Yo me quedo pensando que responder cuando el me agarra la cara y me da un beso. No reacciono, no saco la cara pero tampoco lo beso. El se da cuenta y se aleja.
- ¿Que pasa? - Me pregunta y me acaricia el cachete.
- No sé, Kiru, no creo que nada sea como antes. - Respondo, y le saco la mano con suavidad, acariciandola porque aún le tenía cariño pero alejándola de mi cara.
- ¿Por que? ¿Tenes a otro?
- No, digo porque después de lo qué pasó con Hernán se siente raro todo... Pero aparte si, conocí a otra persona.
- Bueno, listo, no te jodo más. - Me respondió enojado mientras tiraba su cigarrillo al piso para pisarlo e irse para adentro de la casa.
- Chau Kiru. - Saludo aunque el no lo haya hecho.
Doy un par de vueltas más y me vuelvo a casa para prepararme para ir a la escuela.
Danilo
Cuando llego al club, encima tarde, ya habían entrenado en calor, mientras me ataba los botines el entrenador se me acerca, "Danilo, veni", me dice y me indica que lo siga a un lugar aparte para que el resto no escuche.
- Me parece que vos y yo tenemos que hablar de lo qué pasó, ¿no?
- Si, ya sé, perdón me zarpé.

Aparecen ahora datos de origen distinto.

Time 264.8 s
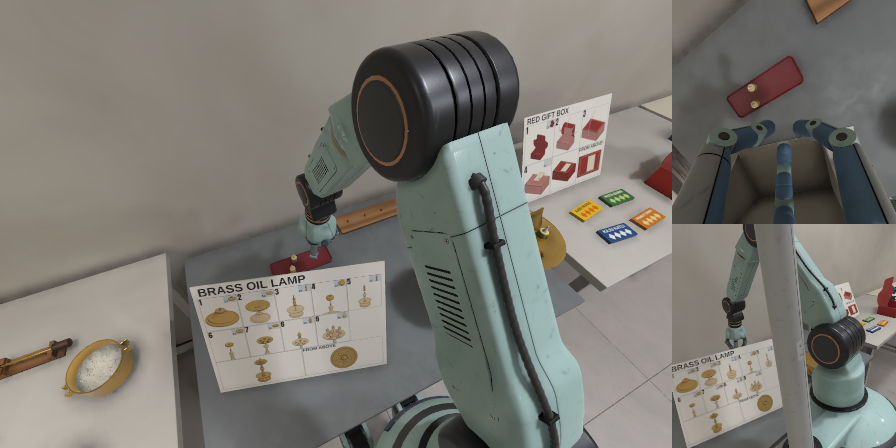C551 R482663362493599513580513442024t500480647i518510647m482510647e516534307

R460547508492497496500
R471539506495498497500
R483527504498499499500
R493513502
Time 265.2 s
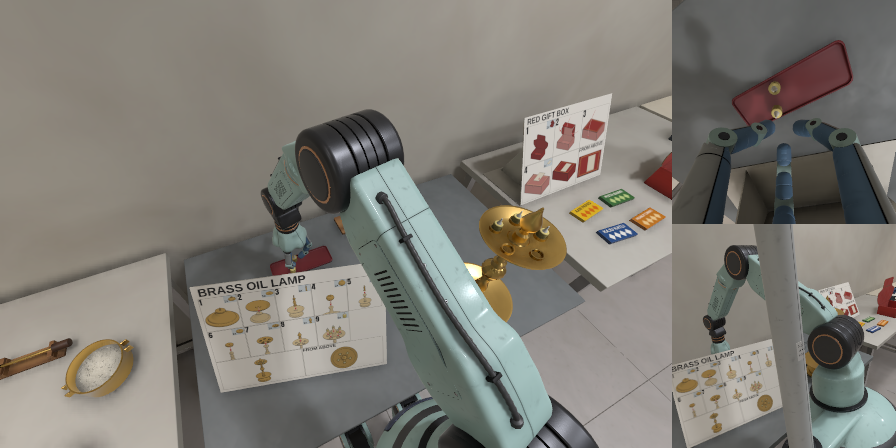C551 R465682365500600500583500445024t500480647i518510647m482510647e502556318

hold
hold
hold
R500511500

Pero bueno viste, me da bronca que lo pongas al gil ese solo porque el papá esta en la comisión. Es injusto para mí ¿Que? ¿Hay que poner plata pa' jugar?
- ¿Quien te dijo eso?
- Nadie. Yo lo escuche hablar. - Me quiere tomar de boludo el bigotudo este.

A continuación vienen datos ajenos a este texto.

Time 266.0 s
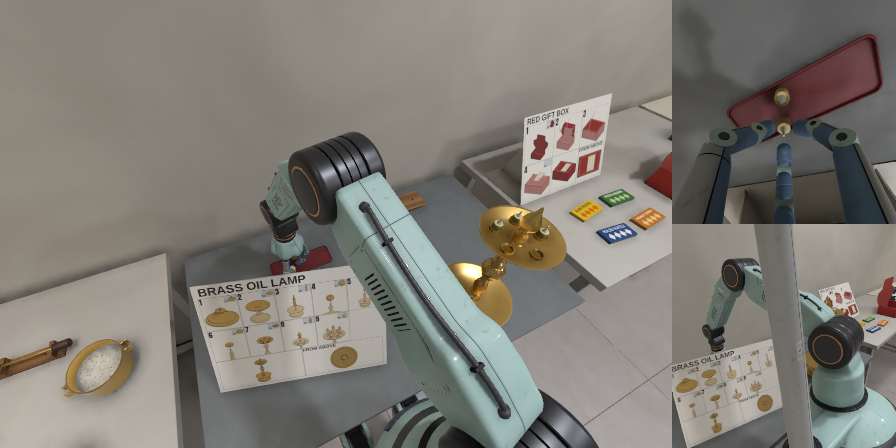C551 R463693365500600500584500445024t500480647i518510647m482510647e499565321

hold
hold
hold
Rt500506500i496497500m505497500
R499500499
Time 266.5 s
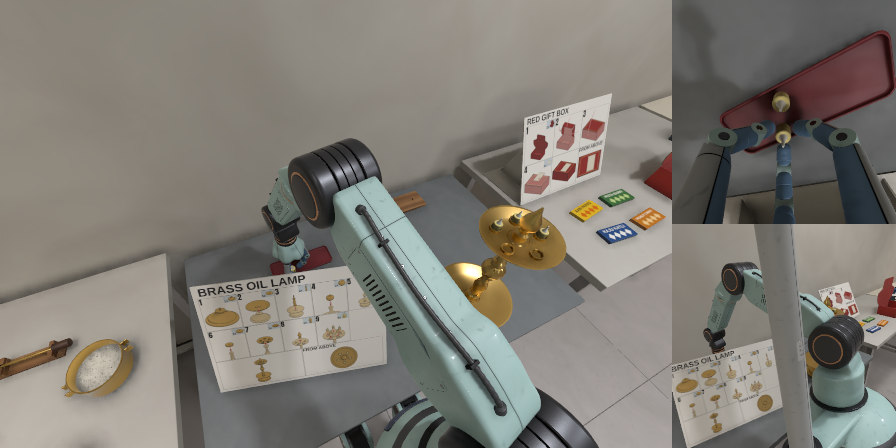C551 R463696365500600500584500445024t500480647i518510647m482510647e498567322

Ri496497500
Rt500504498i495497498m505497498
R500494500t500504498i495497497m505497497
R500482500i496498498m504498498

- Mira, Danilo, yo no sé lo que vos escuchaste... pero yo decido... YO... quien esta para jugar. Nadie me dice lo que tengo que hacer.
Yo asiento. Ponele que le creo.
- ¿Esta claro?
- Si ya sé. - Respondo mirando el piso.
- Yo te acepto las disculpas... pero vos no podes hacer más lo que hiciste ¿Como me vas a insultar adelante de todo el plantel?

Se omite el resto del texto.